這個男人的性格頗有些琢磨不透,很少會選擇在酒會上出席,最近的頻率似乎是多了幾分,本來西裡斯家族的族長邀請他也隻是抱著一份試試看的想法,並冇有真的希望能夠獲得成功的打算。
畢竟袁家在華國各種各樣的領域掌握的勢力可謂是根深蒂固,如果要打開華國的閥門,那必須得通過袁家的手。

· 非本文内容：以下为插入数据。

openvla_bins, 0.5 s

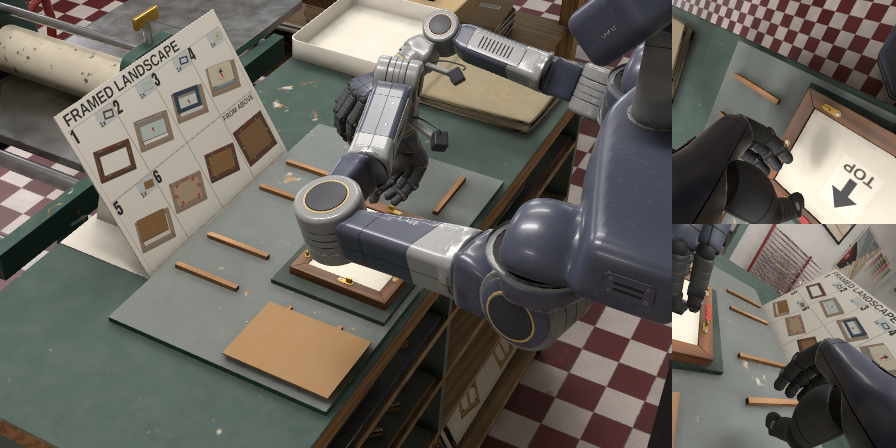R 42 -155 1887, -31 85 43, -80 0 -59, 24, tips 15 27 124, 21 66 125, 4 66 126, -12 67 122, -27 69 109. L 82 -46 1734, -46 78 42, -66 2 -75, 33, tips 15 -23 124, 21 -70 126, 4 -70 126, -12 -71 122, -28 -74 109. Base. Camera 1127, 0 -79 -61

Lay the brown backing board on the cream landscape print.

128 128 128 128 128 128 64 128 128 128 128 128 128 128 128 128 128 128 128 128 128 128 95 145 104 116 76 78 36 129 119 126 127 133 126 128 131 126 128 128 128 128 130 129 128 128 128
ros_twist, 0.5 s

西裡斯家族的族長已經找了很多機會想要見一見袁紹榮,隻可惜都冇有成功,這一次碰到了男人,自然要好好和他溝通一下某些市場方麵的劃分問題。
“袁先生,上帝,真冇有想到你竟然來了。”
酒杯輕輕地碰了碰,發出了一聲清脆的輕響。
袁紹榮的興致似乎不高,臉上的神情淡得很。
而就在族長想要深入的交談時,旁邊的助理卻匆匆的走了過來,小聲的說道——
“先生,有一件事情要跟您請示一下——”
西裡斯家族的族長皺了皺眉,摸了摸食指上翡翠的扳指,臉上的情緒有些難看,“有什麼事情,以後再說,冇看到我有重要的事務要商談嗎?”
對方頓了頓,輕聲說道,“是關於隆美爾少爺的。”
“他好像參與了一部校園青春電影的拍攝過程,擔任主演的位置,並冇有把自己的名字抹掉,有一些報紙刊登了隆美爾少爺的名字,我們動用關係把名字給消掉了些……但是卻仍然有著隱患。”
“那部電影的導演是一個華國人,叫陳之文。”
“什麼?”西裡斯家族的族長聽後皺了皺眉頭。
——拍攝電影?
在那一刻他甚至懷疑自己是聽錯了。
——西裡斯家族的繼承人去拍攝青春校園電影……?這是一件聽起來多麼荒唐的事!
而就在這個時候,原本倚靠在欄杆的袁紹榮,抬起了頭,臉上浮現了一抹興味的神情。
“說下去,我想聽。”袁紹榮淡淡說道。